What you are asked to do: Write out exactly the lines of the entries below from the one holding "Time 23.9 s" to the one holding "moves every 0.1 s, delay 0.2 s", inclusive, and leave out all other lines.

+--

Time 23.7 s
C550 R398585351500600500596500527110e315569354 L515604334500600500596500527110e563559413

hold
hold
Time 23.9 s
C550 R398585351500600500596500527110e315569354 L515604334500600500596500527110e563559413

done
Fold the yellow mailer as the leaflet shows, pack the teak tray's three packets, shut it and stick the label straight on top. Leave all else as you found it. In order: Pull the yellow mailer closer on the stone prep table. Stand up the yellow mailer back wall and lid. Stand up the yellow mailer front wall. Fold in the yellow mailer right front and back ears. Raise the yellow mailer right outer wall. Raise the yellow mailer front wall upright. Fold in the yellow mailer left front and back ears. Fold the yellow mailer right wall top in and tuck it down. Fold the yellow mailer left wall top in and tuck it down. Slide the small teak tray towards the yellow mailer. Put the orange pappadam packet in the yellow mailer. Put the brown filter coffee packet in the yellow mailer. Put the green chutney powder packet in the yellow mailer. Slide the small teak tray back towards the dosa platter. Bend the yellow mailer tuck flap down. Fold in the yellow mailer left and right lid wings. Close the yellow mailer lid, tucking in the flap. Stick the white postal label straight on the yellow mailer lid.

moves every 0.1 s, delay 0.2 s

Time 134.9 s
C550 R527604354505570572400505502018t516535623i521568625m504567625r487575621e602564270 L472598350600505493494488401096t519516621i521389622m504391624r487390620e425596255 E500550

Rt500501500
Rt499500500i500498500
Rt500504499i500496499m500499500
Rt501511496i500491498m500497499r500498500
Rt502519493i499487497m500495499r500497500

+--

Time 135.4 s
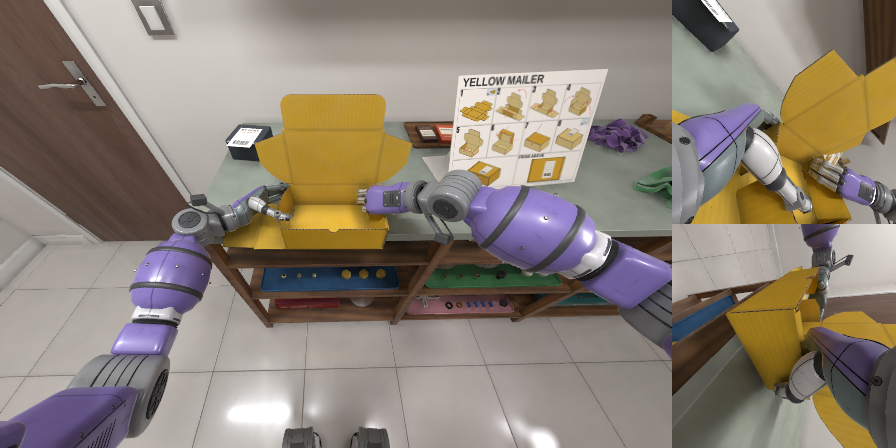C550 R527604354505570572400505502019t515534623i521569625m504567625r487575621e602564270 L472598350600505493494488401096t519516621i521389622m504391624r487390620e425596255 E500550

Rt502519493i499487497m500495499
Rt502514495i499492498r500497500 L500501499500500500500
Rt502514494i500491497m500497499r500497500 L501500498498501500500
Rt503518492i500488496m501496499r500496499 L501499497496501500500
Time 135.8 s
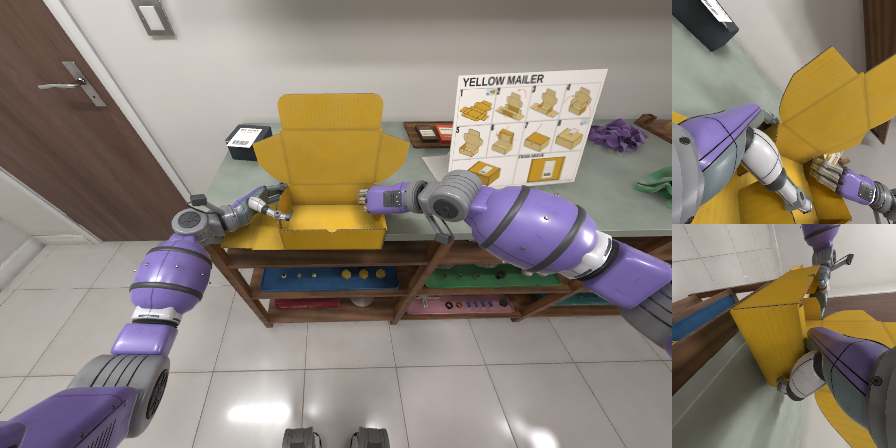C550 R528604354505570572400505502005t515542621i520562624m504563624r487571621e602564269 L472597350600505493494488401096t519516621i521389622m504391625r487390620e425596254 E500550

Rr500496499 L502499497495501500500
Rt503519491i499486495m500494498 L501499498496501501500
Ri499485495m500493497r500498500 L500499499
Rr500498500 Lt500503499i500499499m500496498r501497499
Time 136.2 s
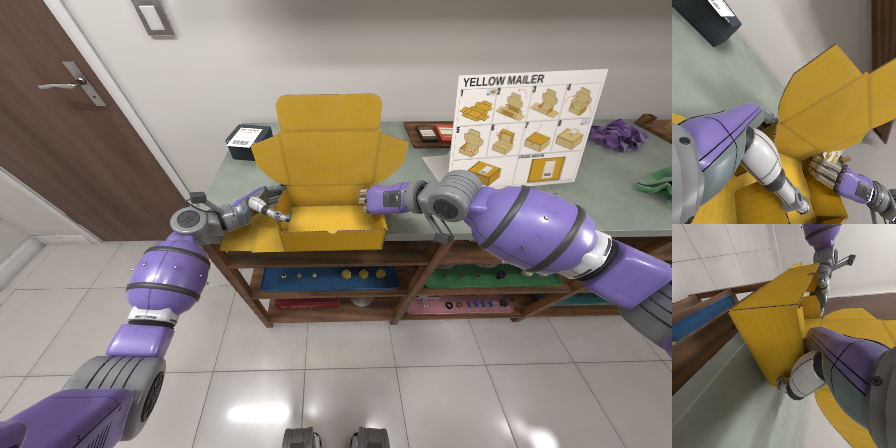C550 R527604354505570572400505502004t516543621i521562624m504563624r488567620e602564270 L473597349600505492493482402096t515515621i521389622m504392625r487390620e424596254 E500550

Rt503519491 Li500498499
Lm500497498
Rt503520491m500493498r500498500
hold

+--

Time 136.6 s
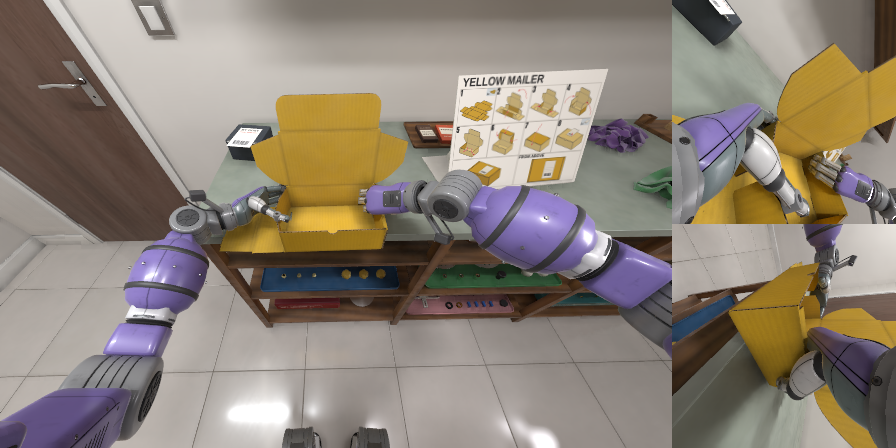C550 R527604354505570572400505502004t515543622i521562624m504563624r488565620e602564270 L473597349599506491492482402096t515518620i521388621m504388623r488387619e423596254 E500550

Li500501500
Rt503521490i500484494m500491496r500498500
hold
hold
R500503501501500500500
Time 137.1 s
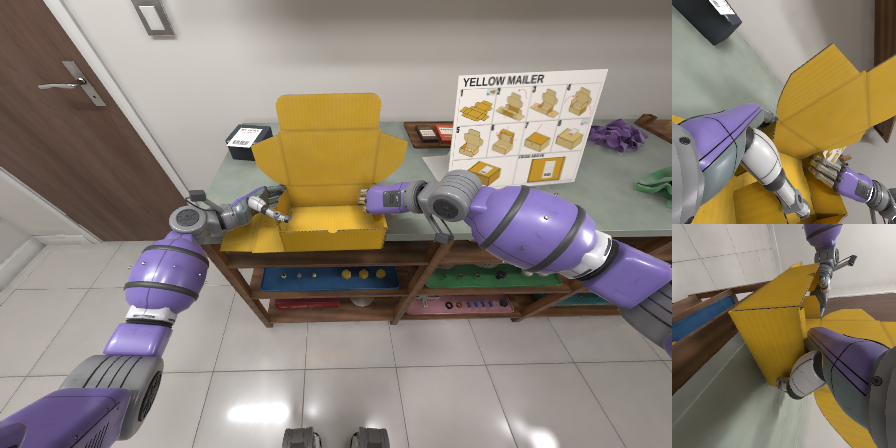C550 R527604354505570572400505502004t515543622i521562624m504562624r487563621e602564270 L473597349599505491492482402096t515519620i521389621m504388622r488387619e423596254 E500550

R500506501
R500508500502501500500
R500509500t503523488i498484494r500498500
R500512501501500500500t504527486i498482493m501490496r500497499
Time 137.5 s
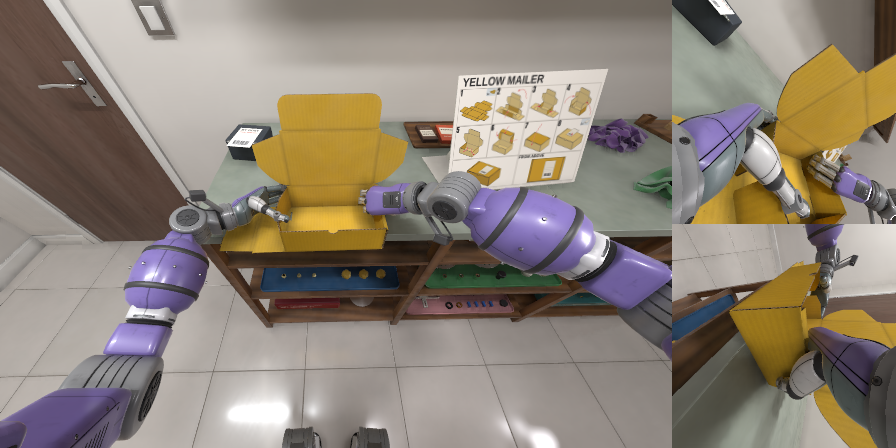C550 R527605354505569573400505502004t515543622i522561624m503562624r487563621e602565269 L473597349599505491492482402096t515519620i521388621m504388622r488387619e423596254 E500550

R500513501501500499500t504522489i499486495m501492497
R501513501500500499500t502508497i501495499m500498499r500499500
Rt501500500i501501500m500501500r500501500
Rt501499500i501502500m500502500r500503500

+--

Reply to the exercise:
Time 23.9 s
C550 R398585351500600500596500527110e315569354 L515604334500600500596500527110e563559413

done
Fold the yellow mailer as the leaflet shows, pack the teak tray's three packets, shut it and stick the label straight on top. Leave all else as you found it. In order: Pull the yellow mailer closer on the stone prep table. Stand up the yellow mailer back wall and lid. Stand up the yellow mailer front wall. Fold in the yellow mailer right front and back ears. Raise the yellow mailer right outer wall. Raise the yellow mailer front wall upright. Fold in the yellow mailer left front and back ears. Fold the yellow mailer right wall top in and tuck it down. Fold the yellow mailer left wall top in and tuck it down. Slide the small teak tray towards the yellow mailer. Put the orange pappadam packet in the yellow mailer. Put the brown filter coffee packet in the yellow mailer. Put the green chutney powder packet in the yellow mailer. Slide the small teak tray back towards the dosa platter. Bend the yellow mailer tuck flap down. Fold in the yellow mailer left and right lid wings. Close the yellow mailer lid, tucking in the flap. Stick the white postal label straight on the yellow mailer lid.

moves every 0.1 s, delay 0.2 s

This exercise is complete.